Shingles (Herpes Zoster)

Shingles (herpes zoster) is a painful rash illness caused by reactivation of varicella-zoster virus (VZV)—the same virus that causes chickenpox. After chickenpox, VZV becomes latent in sensory nerve ganglia and can reactivate years later, typically producing a one-sided, dermatomal rash that usually does not cross the midline. [1] [6]

The clinical “headline” is pain (often burning/tingling) followed by clustered vesicles in a band-like distribution. Complications can include postherpetic neuralgia (persistent pain), and—depending on location—vision or hearing injury, neurologic disease, or pneumonia. [1] [6]
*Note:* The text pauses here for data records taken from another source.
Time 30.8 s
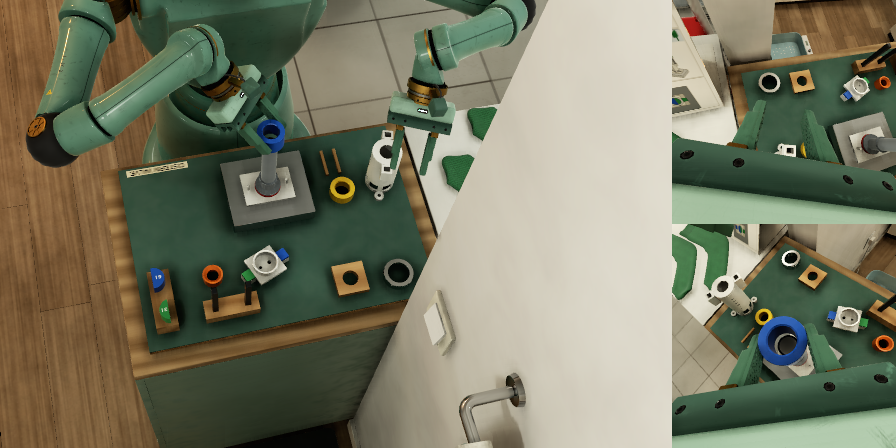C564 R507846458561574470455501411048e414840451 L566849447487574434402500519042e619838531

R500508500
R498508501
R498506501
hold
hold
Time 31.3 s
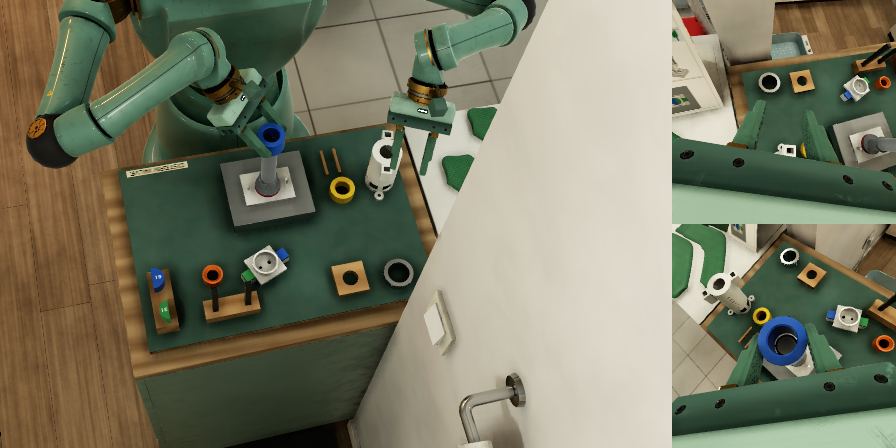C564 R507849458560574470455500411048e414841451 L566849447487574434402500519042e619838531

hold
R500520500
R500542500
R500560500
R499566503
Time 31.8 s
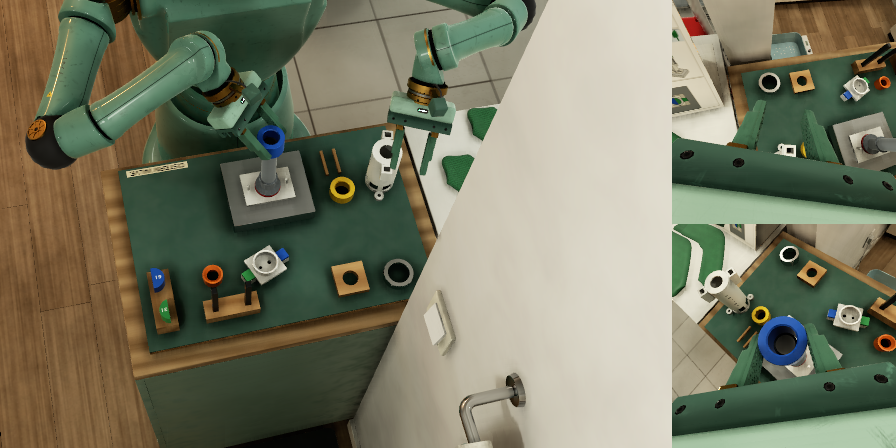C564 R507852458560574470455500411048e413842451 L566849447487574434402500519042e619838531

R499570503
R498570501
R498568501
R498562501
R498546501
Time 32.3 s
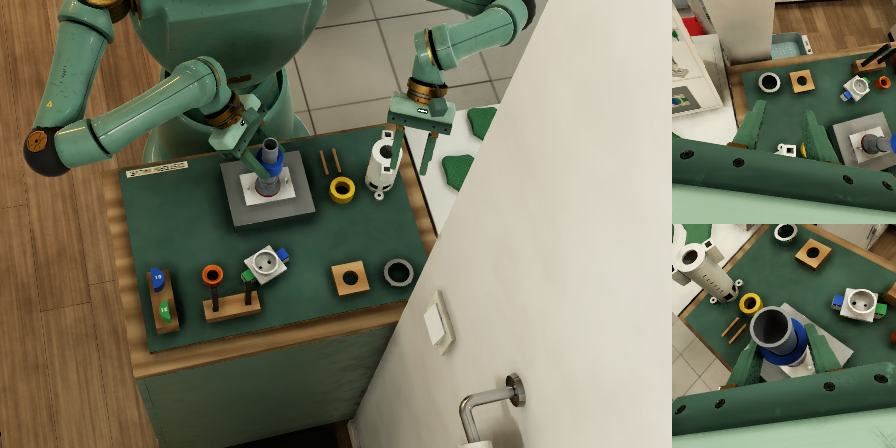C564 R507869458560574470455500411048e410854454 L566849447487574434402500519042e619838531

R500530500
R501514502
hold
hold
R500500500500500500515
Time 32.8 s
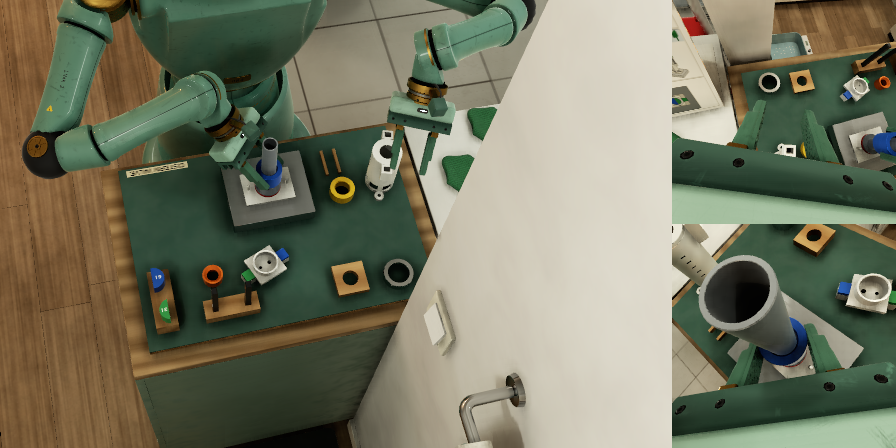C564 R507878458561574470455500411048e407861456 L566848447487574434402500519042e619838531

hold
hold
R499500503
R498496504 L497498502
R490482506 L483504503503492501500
For transplant candidates and recipients, shingles is not just uncomfortable—it is also a marker of impaired cellular immunity and can be more severe, more disseminated, and more likely to involve organs. [5]

Clinical example: Dermatomal shingles rash (CDC photo example). Viewer discretion advised. [2]

Advanced liver disease and transplant-related immunosuppression can reduce VZV-specific cell-mediated immunity, increasing the risk of reactivation and complications. In solid organ transplantation, VZV can present more severely and may disseminate, particularly early after transplant or during periods of intensified immunosuppression. [1] [5]

Practical implication: in the pre-transplant window, shingles prevention planning (vaccination timing when appropriate) and rapid recognition/treatment are part of “staying transplant-ready.” [3] [4]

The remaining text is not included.